В обед, дожидаясь, пока закипит на плите чайник, они сушили одежду, сапоги, и от плывущих по небу темно-фиолетовых снежных туч в сторожке было сумеречно. Взятые с улицы дрова занялись в плите не сразу, но, разгоревшись, зашумели, пламя было веселым, чистым, и, стреляя, летели на середину земляного пола негаснущие искры-угольки.
— Направился, — кивнула в окошко Маруся, закусила дрогнувшие губы. — К Верке Синюхиной ходит.
Настюта тоже поглядела на улицу. К поселку по скользкой дороге шел Васяня — шел, выставив вперед плечо, хоронясь от ветра, глубоко засунув руки в карманы солдатского бушлата.
Маруся задернула занавеску, подняла с пола вылетевший из плиты горящий уголек, перекатывала его с ладони на ладонь и говорила с мстительной радостью:
— Пускай. У меня хоть муж был здоровый, умный, уважали его, а у Верки небось дурной какой-то, хворый был, и его лечили, и ее лечили… Залечили! Шофера, на уборку-то из города приезжали, табуном, бывало, к ней, стекла побили… И еще побьют!
— Молодой он, Васяня, — начала было и тут же осеклась Настюта.
— А ты помнишь, какие они, молодые-то?! — уже глаза у Маруси в сетке проступивших морщин, и вся она — тронь попробуй! Усмехнулась: — Тоже мне!
Настюта поверх занавески, в просвет окна, смотрела вдаль: негусто падала наземь серая крупка, на столбе, расслабив крылья, застыла унылая ворона, Васяни уже не было видно, а по дороге от Карманных Выселок мышиной масти лошаденка тащила телегу.
— Настютка, слышь, как же я теперь?
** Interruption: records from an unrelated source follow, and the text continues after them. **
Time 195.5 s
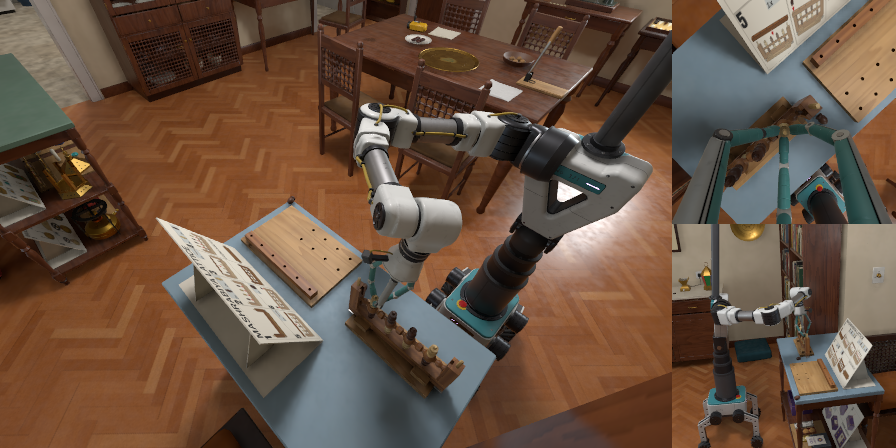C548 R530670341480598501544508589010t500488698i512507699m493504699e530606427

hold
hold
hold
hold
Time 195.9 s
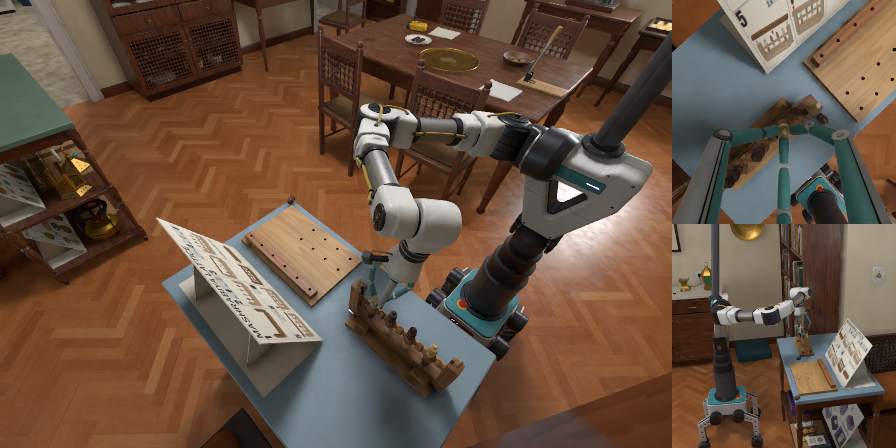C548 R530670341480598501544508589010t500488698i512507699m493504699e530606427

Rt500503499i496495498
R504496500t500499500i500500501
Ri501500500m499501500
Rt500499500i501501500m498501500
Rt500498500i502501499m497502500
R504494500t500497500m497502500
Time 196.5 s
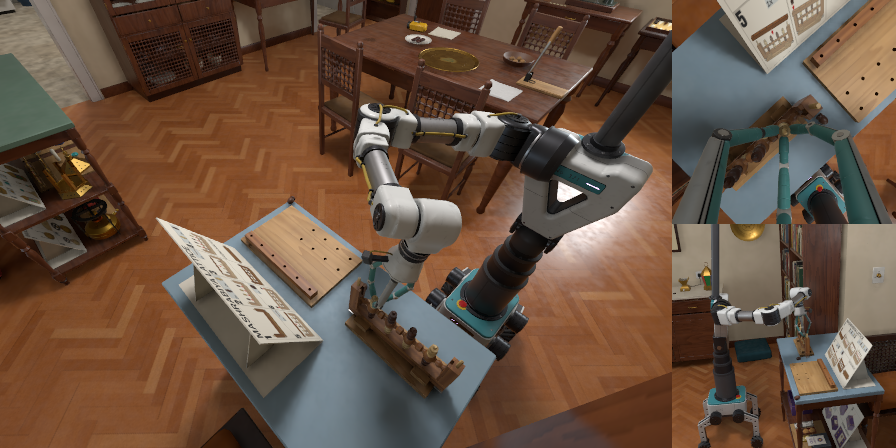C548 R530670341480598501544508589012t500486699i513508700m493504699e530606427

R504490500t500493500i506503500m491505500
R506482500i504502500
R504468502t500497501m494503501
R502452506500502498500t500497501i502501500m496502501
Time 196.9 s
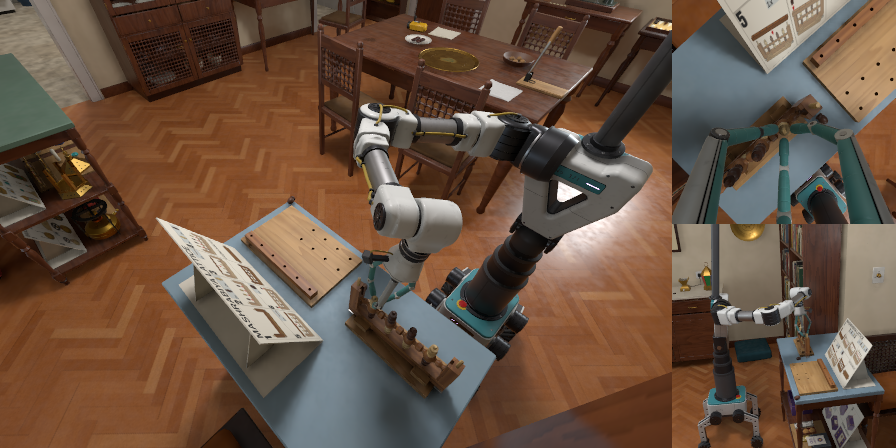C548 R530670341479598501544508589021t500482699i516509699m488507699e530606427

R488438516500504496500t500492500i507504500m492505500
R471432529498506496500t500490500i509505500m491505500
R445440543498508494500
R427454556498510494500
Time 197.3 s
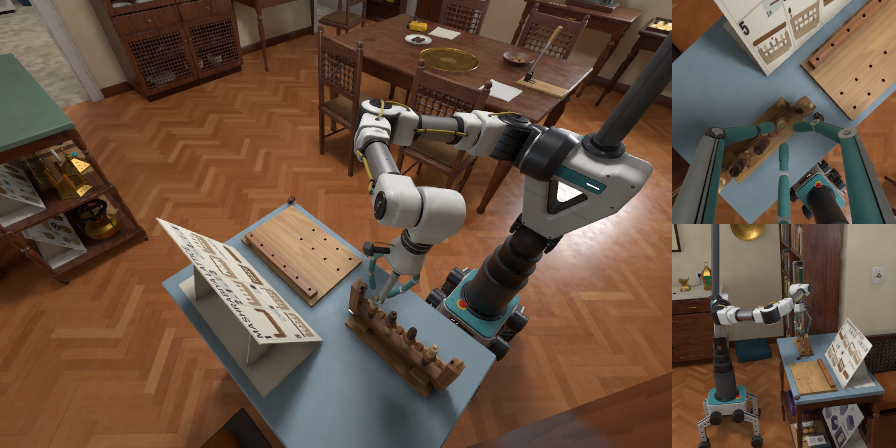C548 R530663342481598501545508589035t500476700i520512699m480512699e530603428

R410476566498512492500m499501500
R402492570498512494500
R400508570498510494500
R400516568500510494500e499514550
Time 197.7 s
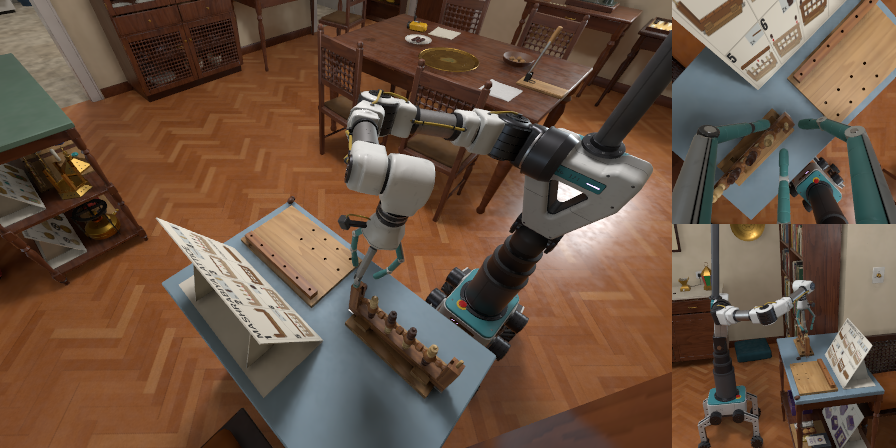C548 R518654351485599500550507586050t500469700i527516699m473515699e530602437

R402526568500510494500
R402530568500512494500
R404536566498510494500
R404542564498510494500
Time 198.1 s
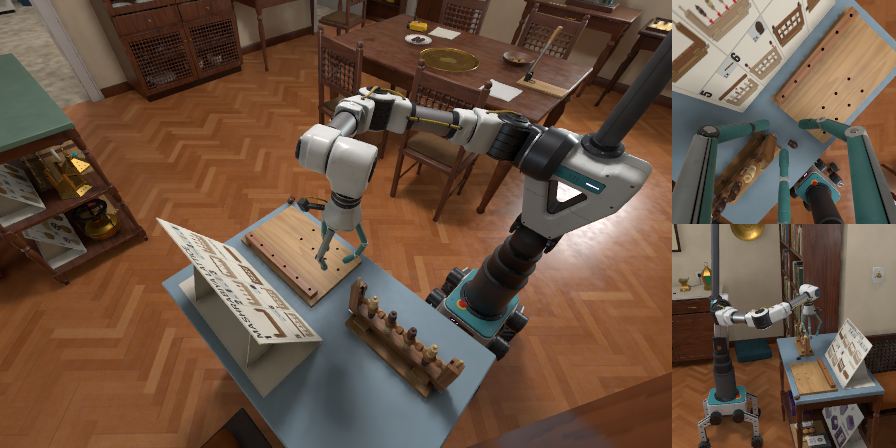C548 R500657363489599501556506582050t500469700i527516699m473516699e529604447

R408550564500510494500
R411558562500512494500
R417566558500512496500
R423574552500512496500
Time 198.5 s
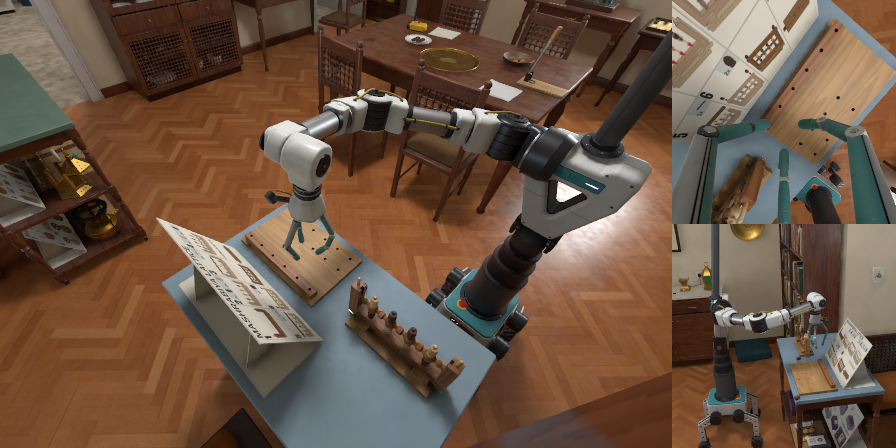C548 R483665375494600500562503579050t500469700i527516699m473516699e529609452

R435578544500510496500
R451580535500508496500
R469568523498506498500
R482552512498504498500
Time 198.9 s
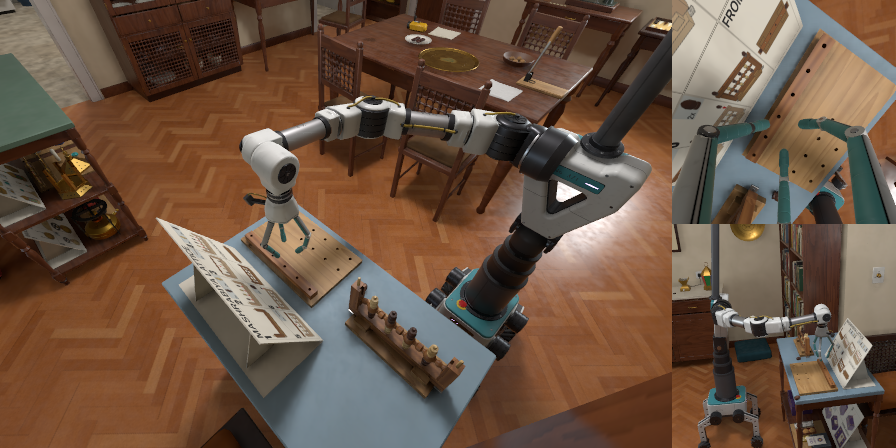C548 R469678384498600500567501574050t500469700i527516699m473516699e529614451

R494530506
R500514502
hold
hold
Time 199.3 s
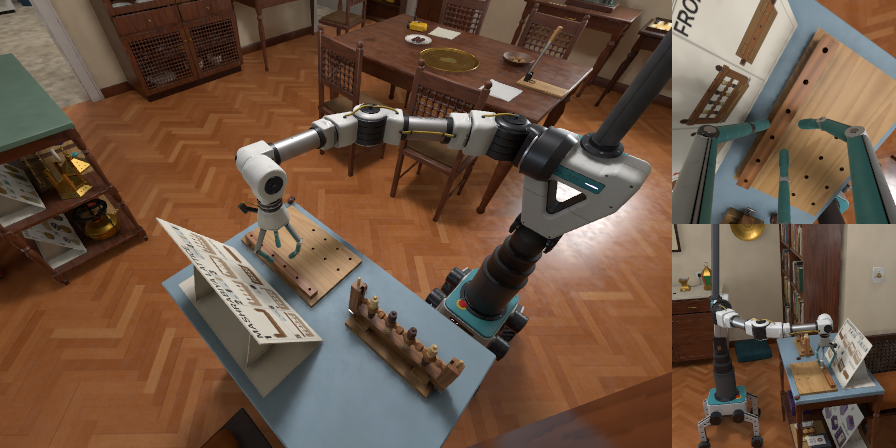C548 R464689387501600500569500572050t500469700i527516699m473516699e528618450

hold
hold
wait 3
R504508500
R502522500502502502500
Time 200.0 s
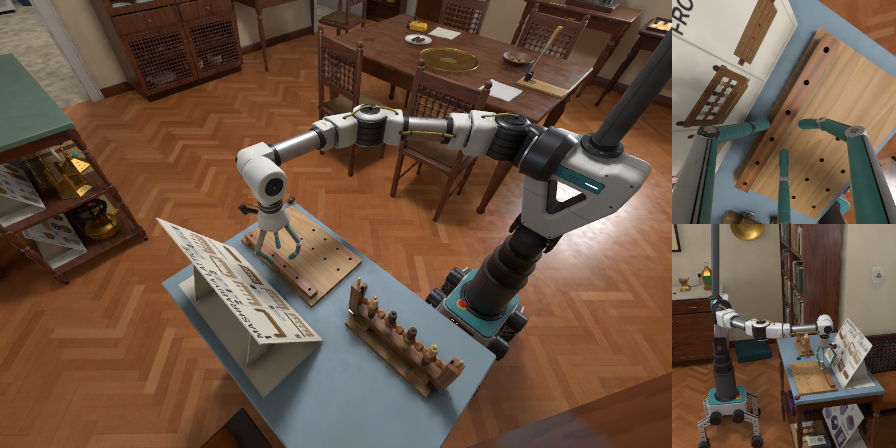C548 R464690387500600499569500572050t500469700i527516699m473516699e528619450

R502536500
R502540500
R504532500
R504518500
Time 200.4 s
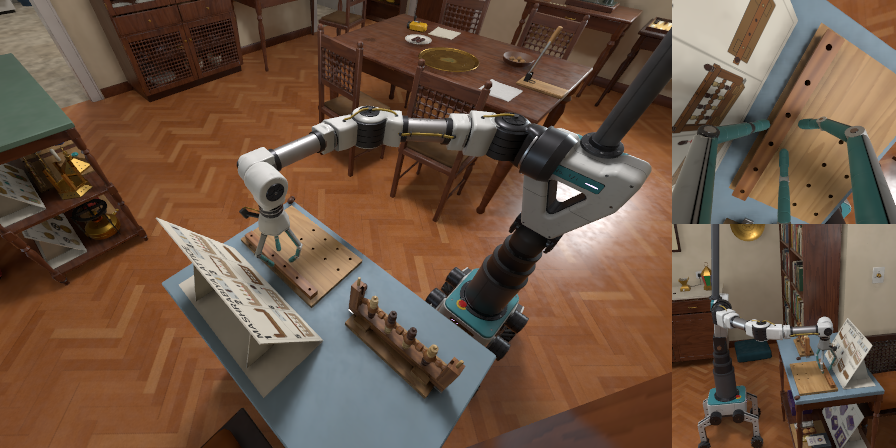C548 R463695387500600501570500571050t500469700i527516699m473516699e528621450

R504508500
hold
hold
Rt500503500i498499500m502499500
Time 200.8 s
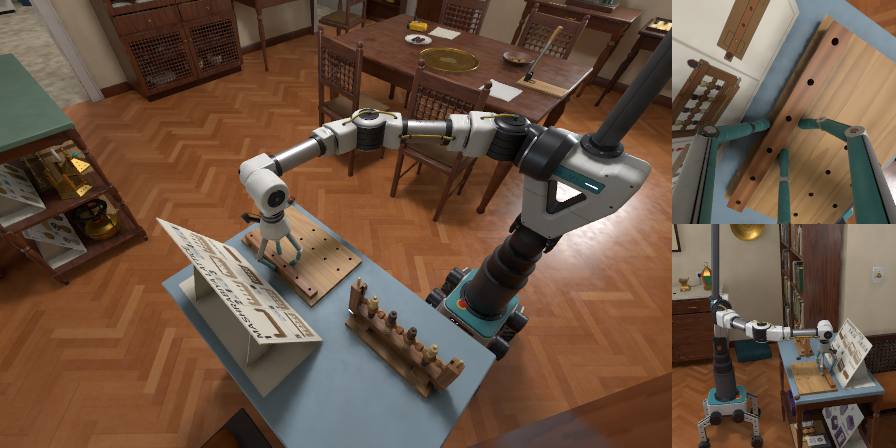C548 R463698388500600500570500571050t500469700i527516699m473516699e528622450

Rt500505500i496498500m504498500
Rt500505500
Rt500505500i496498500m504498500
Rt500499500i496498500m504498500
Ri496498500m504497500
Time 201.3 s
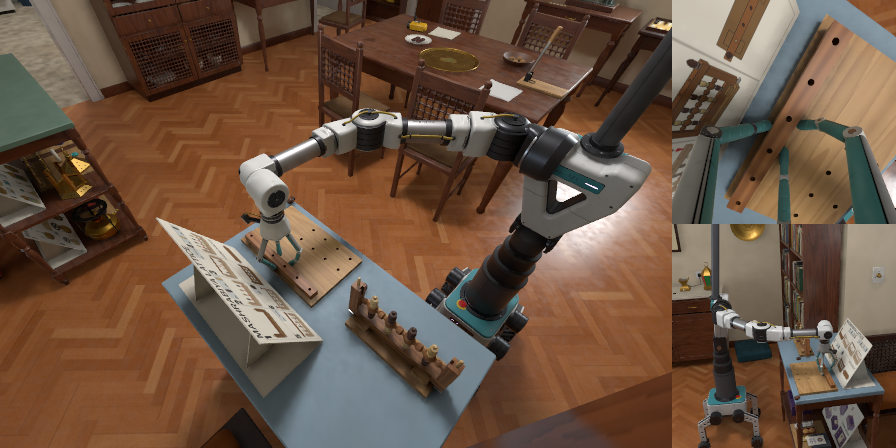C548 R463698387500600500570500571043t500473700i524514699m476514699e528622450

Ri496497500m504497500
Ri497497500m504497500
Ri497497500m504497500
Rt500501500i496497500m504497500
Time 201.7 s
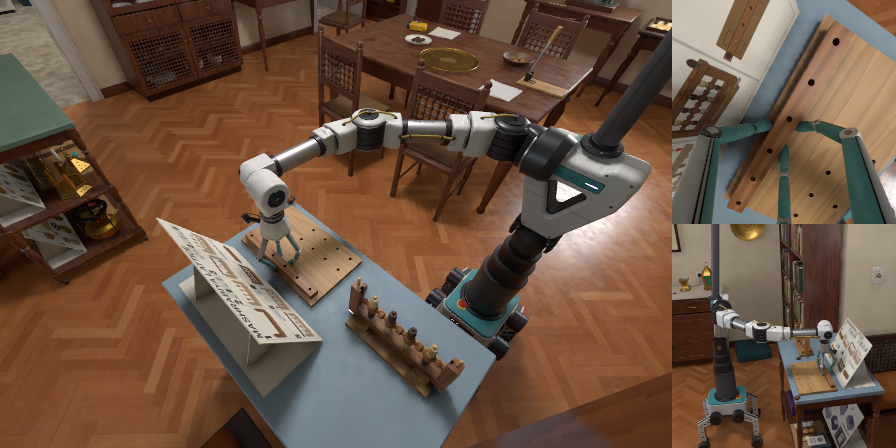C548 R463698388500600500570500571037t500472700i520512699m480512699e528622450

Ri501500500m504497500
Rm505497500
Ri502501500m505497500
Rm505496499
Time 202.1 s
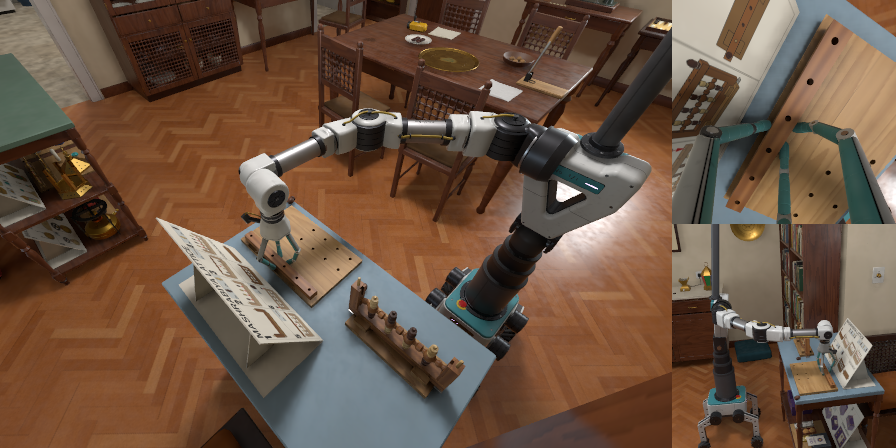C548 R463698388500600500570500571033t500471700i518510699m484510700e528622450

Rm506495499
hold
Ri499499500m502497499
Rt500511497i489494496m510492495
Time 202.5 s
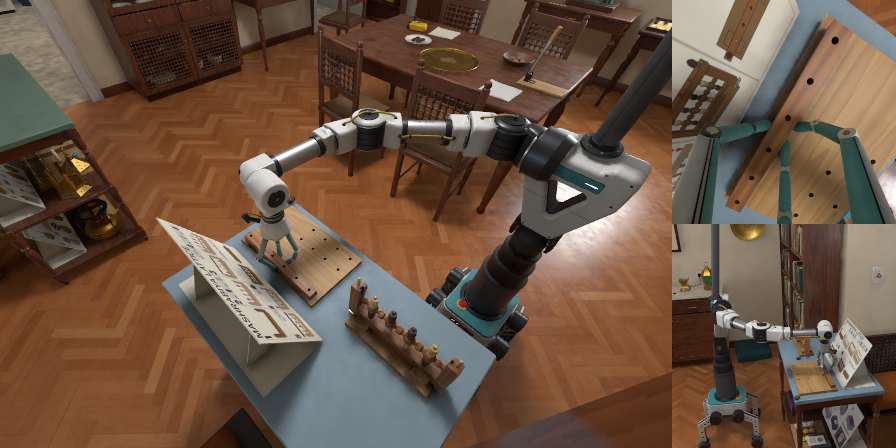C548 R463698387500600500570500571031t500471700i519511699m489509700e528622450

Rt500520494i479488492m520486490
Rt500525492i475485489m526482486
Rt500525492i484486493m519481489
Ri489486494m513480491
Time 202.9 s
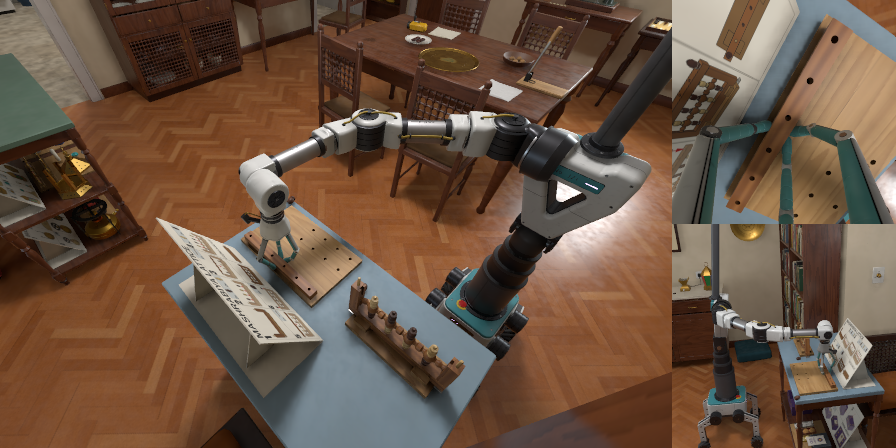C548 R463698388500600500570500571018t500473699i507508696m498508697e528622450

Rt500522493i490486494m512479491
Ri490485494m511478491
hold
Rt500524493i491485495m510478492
Ну сядь, сядь со мной рядом…
— Что я посоветую, Марусь?
И они сидят — Настюта прямо, недвижно, а Маруся припав горячей щекой к ее плечу. Фырчит на плите чайник, выбрасывает из носика сердитые клубы пара — они сидят…
— Водки бы выпить.
— Зачем это, Марусь…
— Стылость кругом. Мурашками обросла.
Слышен скрип тележных колес, он все явственней, ближе, и вот уже кто-то остановился у сторожки, кто-то за дверью бьет веником по сапогам…
Они вошли — впереди розовощекий, с коротко подстриженными усами старик, непомерно широкий — оттого что по погоде надеты на нем ватник и полушубок, а поверх них еще брезентовый плащ; за стариком протиснулась в дверь замерзшая, с напряженно-скорбным лицом бабка, закутанная шалью, в длиннополом плюшевом пальто. Поздоровались, заняли лавку у двери, и старик, расправив пальцем усы, сказал, обращаясь к Марусе:
— Нам, милая, Анастасию Чеверду.
— Это я, — бледнея, тихо ответила Настюта. Она догадалась, что за гости к ней, — сердце замерло, трудно дышать; она поджимает под топчан ноги, еще думает: «Юбка с кофтой у меня рабочие, оборванные…» — и слабнет она под стариковым взглядом.
— Та-ак, — растерянно говорит старик, — значит, ты — Анастасия. А мы, как тут объяснить… Уфимцевы, значит.
— Я и не знаю… рада я очень.
Вскочила с места Маруся, суетится — выставляет на стол сахар, хлеб.